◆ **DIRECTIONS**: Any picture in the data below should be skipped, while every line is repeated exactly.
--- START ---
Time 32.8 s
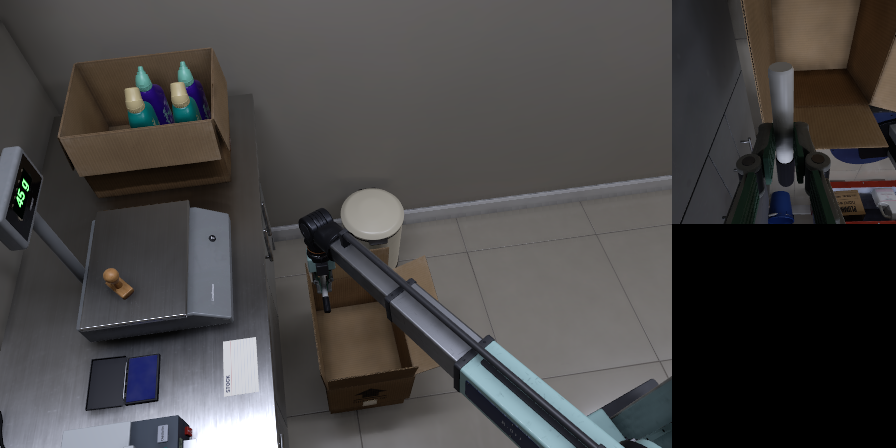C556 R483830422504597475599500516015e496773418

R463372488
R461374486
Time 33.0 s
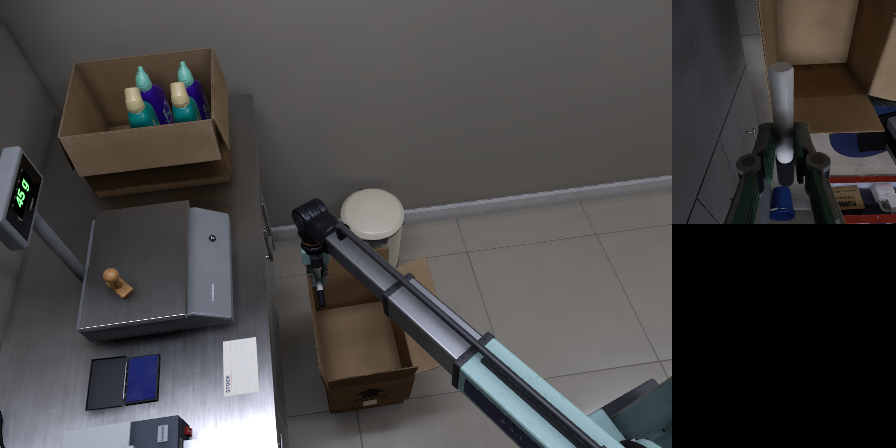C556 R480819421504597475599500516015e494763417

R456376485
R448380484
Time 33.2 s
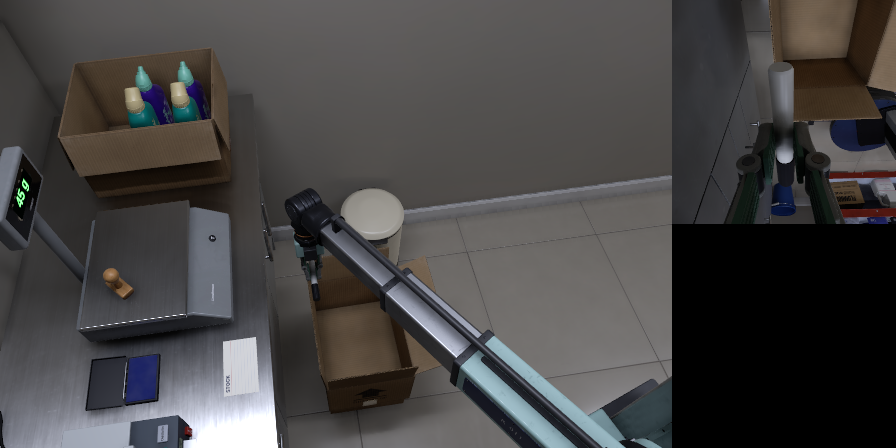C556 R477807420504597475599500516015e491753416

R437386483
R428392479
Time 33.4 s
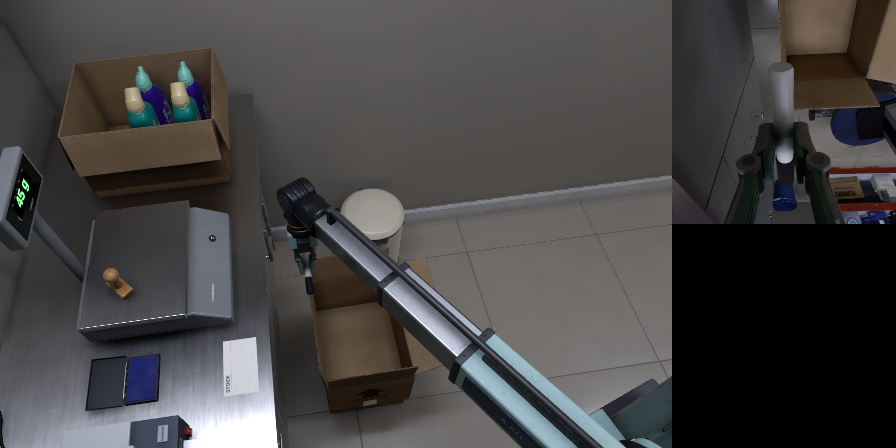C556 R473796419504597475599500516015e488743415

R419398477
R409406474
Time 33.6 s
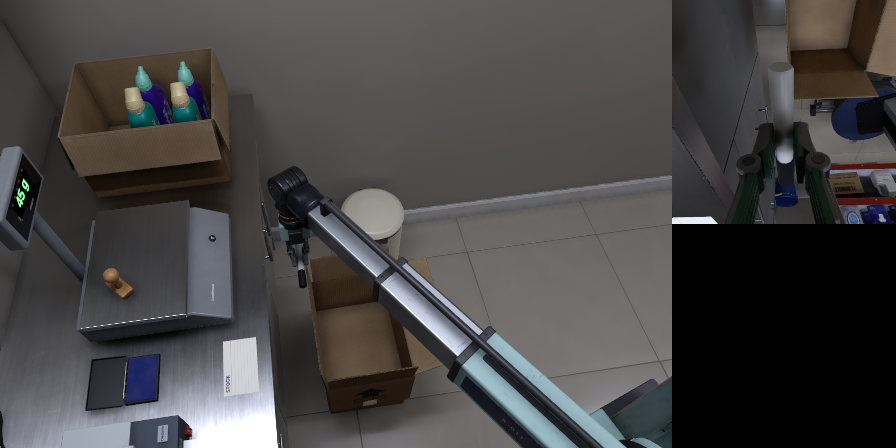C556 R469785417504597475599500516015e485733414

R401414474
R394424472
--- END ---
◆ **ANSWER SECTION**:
Time 32.8 s
C556 R483830422504597475599500516015e496773418

R463372488
R461374486
Time 33.0 s
C556 R480819421504597475599500516015e494763417

R456376485
R448380484
Time 33.2 s
C556 R477807420504597475599500516015e491753416

R437386483
R428392479
Time 33.4 s
C556 R473796419504597475599500516015e488743415

R419398477
R409406474
Time 33.6 s
C556 R469785417504597475599500516015e485733414

R401414474
R394424472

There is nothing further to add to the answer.